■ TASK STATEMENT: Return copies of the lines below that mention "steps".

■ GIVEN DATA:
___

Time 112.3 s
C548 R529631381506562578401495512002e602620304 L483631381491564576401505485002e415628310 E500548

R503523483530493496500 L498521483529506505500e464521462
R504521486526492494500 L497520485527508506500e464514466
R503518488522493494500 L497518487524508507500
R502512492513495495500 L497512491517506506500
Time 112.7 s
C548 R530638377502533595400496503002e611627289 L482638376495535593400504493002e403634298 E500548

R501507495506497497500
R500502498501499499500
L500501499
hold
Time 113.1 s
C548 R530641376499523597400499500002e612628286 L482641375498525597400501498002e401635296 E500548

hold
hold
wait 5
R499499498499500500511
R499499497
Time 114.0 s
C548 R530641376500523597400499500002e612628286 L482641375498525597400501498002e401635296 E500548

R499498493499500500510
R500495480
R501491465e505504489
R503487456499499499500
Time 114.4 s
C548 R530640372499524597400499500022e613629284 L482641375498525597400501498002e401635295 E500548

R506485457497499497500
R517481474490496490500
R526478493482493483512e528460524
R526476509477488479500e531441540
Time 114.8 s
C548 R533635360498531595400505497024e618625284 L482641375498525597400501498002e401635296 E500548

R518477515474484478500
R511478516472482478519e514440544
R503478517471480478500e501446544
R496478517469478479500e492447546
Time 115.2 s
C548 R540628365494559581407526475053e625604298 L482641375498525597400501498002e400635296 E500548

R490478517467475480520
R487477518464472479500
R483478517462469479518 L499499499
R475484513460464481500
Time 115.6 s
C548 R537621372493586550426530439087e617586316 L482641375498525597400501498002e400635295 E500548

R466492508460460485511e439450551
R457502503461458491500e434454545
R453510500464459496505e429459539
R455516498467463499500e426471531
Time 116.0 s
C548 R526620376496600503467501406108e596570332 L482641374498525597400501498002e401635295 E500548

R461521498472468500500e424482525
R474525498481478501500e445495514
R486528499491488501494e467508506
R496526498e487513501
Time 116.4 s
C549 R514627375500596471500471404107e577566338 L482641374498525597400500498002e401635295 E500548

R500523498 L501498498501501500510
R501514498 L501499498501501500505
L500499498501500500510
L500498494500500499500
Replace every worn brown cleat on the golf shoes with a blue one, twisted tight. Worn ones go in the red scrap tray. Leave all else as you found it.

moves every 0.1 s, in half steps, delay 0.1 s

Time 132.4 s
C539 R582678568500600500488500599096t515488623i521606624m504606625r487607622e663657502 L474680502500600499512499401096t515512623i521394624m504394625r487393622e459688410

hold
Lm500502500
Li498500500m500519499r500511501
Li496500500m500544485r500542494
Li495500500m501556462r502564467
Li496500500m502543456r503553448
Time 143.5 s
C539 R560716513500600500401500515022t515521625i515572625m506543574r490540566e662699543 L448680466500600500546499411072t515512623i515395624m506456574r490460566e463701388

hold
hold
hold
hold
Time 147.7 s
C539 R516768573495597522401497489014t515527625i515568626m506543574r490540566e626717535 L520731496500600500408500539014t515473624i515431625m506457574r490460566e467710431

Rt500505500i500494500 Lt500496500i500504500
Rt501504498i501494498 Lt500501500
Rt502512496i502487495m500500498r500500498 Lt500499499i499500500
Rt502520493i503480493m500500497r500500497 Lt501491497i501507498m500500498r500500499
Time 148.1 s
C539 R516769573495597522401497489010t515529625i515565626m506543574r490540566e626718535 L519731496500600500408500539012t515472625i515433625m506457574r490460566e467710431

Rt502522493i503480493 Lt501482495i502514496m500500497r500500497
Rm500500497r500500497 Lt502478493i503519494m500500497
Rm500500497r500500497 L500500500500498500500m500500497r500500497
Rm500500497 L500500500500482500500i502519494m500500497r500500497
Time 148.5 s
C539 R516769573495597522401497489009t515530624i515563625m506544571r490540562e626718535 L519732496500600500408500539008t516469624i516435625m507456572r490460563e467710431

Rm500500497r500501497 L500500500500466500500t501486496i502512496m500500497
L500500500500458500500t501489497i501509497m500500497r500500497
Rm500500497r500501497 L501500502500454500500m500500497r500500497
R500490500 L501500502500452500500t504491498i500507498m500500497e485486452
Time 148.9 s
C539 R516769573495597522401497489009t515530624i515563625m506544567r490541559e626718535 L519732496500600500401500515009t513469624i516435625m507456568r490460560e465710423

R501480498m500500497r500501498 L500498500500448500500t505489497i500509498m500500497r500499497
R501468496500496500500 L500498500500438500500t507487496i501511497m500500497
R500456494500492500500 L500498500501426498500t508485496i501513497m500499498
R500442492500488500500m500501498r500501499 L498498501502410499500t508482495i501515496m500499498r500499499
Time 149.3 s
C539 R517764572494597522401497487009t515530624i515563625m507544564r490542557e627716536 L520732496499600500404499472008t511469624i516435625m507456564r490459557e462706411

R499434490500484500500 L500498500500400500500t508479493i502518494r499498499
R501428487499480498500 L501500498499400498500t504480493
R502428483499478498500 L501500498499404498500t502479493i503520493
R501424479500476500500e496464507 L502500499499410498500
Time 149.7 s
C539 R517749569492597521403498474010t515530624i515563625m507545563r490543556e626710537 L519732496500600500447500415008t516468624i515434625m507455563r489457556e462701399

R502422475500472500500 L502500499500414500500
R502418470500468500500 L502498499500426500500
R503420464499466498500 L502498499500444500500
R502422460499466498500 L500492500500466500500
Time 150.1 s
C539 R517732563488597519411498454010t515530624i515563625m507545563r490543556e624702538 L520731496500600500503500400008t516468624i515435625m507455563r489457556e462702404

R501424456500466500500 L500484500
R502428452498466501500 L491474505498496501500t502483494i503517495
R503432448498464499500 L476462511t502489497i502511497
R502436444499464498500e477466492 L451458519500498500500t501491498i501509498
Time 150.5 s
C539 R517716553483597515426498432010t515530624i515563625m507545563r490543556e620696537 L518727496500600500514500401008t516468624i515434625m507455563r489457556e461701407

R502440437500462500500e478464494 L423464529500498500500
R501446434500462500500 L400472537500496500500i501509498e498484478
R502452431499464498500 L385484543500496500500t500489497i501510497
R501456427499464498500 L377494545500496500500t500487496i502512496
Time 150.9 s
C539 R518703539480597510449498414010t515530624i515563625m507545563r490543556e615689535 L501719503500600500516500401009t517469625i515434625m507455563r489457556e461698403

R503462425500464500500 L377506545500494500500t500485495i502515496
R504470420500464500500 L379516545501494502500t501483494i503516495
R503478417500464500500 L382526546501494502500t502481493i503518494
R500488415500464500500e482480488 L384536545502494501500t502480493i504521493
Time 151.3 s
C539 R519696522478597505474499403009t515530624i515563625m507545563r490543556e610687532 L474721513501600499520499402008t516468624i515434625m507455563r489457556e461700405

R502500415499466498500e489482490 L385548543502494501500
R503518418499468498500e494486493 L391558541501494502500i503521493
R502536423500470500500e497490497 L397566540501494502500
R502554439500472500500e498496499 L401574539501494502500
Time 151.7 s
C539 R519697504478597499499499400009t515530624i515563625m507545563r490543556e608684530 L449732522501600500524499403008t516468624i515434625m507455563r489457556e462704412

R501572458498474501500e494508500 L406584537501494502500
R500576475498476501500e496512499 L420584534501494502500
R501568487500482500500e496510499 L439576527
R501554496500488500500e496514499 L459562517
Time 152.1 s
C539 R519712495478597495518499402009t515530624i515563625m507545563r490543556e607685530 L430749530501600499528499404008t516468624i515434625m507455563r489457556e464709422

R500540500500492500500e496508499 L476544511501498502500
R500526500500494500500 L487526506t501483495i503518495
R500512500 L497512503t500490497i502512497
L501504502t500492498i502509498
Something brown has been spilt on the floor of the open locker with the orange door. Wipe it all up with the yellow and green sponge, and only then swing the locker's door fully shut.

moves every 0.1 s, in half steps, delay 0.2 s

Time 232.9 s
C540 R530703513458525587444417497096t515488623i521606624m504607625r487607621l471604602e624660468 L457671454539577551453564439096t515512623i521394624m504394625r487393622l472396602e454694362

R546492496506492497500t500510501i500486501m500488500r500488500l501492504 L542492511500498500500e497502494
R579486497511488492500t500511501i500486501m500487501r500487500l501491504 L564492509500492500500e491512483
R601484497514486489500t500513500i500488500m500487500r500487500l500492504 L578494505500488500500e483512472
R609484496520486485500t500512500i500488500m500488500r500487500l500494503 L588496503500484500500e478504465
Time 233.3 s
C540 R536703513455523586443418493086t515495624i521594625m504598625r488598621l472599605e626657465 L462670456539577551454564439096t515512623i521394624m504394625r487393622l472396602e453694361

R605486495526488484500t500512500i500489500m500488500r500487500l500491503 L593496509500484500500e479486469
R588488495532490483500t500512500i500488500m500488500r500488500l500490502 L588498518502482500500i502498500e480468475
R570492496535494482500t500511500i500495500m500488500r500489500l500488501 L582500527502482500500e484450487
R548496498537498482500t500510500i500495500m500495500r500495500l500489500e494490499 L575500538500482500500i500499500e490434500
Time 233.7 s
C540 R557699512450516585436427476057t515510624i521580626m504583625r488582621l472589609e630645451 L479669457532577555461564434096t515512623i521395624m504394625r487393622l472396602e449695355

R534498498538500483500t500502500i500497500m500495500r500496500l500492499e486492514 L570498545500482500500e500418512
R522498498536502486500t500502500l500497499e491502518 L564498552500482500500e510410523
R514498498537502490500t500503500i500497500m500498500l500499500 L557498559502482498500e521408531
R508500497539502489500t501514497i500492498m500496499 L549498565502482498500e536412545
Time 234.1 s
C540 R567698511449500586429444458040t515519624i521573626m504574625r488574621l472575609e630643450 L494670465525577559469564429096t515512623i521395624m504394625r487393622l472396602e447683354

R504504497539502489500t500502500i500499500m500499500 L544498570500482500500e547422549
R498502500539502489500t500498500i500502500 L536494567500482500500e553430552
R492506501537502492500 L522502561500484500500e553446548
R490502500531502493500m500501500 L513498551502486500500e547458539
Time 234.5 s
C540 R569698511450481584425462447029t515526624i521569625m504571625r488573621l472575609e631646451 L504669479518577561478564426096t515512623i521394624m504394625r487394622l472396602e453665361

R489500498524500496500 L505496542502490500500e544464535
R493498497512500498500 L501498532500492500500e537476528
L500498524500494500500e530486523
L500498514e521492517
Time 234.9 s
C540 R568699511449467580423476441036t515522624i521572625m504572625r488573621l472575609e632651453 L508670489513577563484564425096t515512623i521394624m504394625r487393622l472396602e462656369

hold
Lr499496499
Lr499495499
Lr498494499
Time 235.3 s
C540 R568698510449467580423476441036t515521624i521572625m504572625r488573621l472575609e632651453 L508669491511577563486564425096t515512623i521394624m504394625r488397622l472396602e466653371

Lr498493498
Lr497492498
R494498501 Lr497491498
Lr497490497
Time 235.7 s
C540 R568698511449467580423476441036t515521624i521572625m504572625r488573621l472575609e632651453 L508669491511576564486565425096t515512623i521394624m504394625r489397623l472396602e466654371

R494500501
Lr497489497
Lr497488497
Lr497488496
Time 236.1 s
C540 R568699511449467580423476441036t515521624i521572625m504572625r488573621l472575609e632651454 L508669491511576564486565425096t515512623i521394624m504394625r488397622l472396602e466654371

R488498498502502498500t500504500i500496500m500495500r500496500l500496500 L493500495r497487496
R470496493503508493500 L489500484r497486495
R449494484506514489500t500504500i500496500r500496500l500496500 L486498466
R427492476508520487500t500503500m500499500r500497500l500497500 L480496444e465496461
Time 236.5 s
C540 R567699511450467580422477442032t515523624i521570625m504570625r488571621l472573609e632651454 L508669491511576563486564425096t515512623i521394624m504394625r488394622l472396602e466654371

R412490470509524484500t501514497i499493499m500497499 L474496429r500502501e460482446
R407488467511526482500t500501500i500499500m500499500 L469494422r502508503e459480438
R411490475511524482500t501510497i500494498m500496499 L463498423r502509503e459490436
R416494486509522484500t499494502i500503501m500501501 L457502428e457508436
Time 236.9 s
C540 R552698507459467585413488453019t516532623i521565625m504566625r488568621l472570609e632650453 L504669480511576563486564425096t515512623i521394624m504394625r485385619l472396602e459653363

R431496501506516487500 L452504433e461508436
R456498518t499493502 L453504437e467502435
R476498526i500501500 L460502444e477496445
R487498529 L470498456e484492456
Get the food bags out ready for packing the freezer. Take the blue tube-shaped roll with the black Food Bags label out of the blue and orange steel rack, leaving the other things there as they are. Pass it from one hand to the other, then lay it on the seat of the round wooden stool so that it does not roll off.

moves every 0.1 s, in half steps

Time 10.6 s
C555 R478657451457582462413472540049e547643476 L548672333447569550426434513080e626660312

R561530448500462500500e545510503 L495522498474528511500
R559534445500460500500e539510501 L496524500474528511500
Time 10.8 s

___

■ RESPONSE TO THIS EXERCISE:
moves every 0.1 s, in half steps, delay 0.1 s
moves every 0.1 s, in half steps, delay 0.2 s
moves every 0.1 s, in half steps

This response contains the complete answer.